10.3390/biom11030366 ◽

2021 ◽

Vol 11 (3) ◽

pp. 366

Author(s):

Valeria Guidolin ◽

Erik S. Carlson ◽

Andrea Carrà ◽

Peter W. Villalta ◽

Laura A. Maertens ◽

...

Keyword(s):

Dna Damage ◽

Dna Adducts ◽

Neutral Loss ◽

Alcohol Exposure ◽

Dose Dependence ◽

Accurate Mass ◽

Constant Neutral Loss ◽

Covalent Modifications ◽

Underlying Mechanisms

Alcohol consumption is a risk factor for the development of several cancers, including those of the head and neck and the esophagus. The underlying mechanisms of alcohol-induced carcinogenesis remain unclear; however, at these sites, alcohol-derived acetaldehyde seems to play a major role. By reacting with DNA, acetaldehyde generates covalent modifications (adducts) that can lead to mutations.
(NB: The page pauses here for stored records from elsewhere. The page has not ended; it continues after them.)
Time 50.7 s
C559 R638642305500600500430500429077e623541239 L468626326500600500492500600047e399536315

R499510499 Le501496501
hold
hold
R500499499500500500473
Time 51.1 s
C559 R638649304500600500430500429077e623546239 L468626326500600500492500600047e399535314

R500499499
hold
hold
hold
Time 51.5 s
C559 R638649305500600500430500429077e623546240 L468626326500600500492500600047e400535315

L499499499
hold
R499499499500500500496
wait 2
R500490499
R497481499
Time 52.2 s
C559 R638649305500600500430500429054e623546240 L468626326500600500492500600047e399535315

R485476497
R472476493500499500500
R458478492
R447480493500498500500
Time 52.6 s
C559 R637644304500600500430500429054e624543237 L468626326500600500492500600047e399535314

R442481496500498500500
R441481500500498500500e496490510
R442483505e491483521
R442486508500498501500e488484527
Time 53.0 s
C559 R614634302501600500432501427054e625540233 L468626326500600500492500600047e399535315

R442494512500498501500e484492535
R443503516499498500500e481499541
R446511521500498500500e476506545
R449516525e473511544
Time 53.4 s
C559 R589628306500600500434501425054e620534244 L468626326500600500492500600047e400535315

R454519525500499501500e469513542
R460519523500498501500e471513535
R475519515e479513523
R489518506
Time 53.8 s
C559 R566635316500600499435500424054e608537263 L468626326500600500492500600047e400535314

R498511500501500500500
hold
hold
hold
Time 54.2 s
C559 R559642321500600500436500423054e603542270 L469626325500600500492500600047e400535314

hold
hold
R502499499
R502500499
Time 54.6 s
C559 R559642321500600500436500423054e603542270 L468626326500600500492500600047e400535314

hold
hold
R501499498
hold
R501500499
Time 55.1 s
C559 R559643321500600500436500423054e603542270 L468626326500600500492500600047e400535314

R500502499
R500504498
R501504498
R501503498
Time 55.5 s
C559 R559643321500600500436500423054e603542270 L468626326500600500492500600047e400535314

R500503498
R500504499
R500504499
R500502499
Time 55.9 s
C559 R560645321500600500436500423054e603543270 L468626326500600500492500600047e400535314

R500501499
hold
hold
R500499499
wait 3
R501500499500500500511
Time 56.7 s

Previous studies have shown a dose dependence between levels of a major acetaldehyde-derived DNA adduct and alcohol exposure in oral-cell DNA. The goal of this study was to optimize a mass spectrometry (MS)-based DNA adductomic approach to screen for all acetaldehyde-derived DNA adducts to more comprehensively characterize the genotoxic effects of acetaldehyde in humans. A high-resolution/-accurate-mass data-dependent constant-neutral-loss-MS3 methodology was developed to profile acetaldehyde-DNA adducts in purified DNA. This resulted in the identification of 22 DNA adducts. In addition to the expected N2-ethyldeoxyguanosine (after NaBH3CN reduction), two previously unreported adducts showed prominent signals in the mass spectra. MSn fragmentation spectra and accurate mass were used to hypothesize the structure of the two new adducts, which were then identified as N6-ethyldeoxyadenosine and N4-ethyldeoxycytidine by comparison with synthesized standards. These adducts were quantified in DNA isolated from oral cells collected from volunteers exposed to alcohol, revealing a significant increase after the exposure. In addition, 17 of the adducts identified in vitro were detected in these samples confirming our ability to more comprehensively characterize the DNA damage deriving from alcohol exposures.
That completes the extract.